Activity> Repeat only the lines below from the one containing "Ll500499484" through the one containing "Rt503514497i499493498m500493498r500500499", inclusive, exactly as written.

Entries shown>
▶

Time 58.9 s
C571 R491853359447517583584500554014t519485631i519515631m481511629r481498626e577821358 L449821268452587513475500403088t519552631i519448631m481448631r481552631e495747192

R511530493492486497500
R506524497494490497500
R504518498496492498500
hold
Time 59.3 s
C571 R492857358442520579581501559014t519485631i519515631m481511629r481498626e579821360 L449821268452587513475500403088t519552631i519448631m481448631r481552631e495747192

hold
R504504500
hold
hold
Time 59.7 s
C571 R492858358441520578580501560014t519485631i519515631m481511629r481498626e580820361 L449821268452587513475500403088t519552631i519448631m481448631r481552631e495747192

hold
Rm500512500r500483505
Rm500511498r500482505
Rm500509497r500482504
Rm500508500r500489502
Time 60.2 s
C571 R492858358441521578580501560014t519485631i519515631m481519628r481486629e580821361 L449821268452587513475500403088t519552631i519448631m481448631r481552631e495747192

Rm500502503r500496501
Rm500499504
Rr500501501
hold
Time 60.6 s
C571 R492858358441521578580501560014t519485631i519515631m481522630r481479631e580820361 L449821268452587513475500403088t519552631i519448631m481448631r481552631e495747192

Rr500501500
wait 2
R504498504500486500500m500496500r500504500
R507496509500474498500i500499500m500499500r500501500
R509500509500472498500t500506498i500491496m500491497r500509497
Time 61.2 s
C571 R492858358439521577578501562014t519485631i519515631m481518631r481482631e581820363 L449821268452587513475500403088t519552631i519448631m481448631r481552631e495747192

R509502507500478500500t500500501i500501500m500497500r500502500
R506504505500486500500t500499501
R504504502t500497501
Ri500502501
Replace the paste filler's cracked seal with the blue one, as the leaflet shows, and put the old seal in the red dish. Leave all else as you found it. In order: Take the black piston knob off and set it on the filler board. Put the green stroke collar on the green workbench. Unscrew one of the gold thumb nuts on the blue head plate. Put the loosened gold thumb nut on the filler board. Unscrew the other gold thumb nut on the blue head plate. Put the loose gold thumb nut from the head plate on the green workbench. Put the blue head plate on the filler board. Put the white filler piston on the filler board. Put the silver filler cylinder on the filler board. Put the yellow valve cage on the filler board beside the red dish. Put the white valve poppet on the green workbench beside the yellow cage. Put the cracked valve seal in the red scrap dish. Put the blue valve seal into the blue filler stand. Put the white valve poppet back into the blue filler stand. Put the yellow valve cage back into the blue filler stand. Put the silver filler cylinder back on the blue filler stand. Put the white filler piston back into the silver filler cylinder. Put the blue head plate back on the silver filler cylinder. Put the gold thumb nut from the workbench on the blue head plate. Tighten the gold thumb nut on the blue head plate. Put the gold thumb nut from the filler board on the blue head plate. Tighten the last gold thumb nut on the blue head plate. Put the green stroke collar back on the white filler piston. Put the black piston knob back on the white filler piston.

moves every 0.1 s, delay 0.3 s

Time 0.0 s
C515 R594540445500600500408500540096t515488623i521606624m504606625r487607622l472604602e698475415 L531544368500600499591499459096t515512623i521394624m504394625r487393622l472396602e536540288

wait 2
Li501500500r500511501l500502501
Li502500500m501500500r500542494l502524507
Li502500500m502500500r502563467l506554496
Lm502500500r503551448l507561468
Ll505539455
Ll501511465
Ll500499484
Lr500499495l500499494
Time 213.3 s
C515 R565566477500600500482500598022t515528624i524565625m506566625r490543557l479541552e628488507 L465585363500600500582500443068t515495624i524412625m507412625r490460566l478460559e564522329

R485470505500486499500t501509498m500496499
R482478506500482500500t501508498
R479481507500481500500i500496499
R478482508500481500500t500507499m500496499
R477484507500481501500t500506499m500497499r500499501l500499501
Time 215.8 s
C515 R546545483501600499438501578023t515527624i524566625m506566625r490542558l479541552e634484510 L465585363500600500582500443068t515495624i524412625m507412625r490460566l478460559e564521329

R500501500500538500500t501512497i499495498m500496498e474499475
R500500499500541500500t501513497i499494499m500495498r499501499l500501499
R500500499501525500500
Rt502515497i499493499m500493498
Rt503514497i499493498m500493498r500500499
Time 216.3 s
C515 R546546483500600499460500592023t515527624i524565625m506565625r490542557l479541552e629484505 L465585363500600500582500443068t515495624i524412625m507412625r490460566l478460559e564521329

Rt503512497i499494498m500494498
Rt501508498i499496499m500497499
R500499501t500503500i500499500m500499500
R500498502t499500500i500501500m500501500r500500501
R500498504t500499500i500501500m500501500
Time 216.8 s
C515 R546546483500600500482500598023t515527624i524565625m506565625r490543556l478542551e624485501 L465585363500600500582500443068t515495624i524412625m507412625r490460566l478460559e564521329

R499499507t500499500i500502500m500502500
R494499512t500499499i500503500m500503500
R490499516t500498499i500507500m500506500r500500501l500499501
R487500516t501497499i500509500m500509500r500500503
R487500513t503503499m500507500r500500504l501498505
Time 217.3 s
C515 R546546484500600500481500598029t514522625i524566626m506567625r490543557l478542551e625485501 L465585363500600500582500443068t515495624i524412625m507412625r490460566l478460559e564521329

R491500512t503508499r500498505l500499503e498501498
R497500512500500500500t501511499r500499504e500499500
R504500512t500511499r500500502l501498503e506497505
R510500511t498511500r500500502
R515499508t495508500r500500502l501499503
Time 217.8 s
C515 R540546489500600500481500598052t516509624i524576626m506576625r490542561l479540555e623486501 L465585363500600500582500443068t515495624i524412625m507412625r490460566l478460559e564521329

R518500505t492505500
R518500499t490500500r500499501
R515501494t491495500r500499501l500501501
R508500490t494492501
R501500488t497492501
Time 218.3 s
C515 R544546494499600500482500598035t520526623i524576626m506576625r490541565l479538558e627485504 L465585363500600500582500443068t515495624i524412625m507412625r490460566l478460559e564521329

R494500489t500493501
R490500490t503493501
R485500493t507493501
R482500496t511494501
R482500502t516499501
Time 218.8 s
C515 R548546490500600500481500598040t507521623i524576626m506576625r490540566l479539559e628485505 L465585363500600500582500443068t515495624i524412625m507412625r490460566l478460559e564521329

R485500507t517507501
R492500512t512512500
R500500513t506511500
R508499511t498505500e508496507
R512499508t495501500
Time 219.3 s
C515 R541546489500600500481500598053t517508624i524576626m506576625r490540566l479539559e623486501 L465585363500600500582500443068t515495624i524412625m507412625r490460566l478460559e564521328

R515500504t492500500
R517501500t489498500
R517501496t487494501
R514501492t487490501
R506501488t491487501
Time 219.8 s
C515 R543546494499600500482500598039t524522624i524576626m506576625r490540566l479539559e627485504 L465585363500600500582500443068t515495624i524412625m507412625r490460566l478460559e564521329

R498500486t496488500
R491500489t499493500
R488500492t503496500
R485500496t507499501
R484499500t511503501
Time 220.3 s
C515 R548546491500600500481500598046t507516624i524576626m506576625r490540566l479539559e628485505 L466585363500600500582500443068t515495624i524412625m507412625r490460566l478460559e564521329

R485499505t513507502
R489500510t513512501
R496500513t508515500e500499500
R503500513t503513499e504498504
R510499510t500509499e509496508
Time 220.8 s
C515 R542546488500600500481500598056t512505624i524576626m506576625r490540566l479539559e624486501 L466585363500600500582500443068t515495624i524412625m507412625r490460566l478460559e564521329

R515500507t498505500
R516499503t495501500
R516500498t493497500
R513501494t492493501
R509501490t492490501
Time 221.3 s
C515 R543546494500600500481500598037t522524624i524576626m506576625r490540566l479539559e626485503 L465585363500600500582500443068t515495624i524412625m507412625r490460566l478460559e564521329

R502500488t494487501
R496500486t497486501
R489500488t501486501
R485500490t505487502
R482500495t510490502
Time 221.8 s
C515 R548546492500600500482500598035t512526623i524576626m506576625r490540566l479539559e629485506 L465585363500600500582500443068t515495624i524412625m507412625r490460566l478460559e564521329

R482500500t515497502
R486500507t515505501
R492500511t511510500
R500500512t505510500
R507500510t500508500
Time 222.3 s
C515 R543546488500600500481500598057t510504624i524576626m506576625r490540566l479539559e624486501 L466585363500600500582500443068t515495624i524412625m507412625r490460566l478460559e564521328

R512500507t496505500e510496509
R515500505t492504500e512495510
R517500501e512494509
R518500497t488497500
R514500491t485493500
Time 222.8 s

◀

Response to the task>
Ll500499484
Lr500499495l500499494
Time 213.3 s
C515 R565566477500600500482500598022t515528624i524565625m506566625r490543557l479541552e628488507 L465585363500600500582500443068t515495624i524412625m507412625r490460566l478460559e564522329

R485470505500486499500t501509498m500496499
R482478506500482500500t501508498
R479481507500481500500i500496499
R478482508500481500500t500507499m500496499
R477484507500481501500t500506499m500497499r500499501l500499501
Time 215.8 s
C515 R546545483501600499438501578023t515527624i524566625m506566625r490542558l479541552e634484510 L465585363500600500582500443068t515495624i524412625m507412625r490460566l478460559e564521329

R500501500500538500500t501512497i499495498m500496498e474499475
R500500499500541500500t501513497i499494499m500495498r499501499l500501499
R500500499501525500500
Rt502515497i499493499m500493498
Rt503514497i499493498m500493498r500500499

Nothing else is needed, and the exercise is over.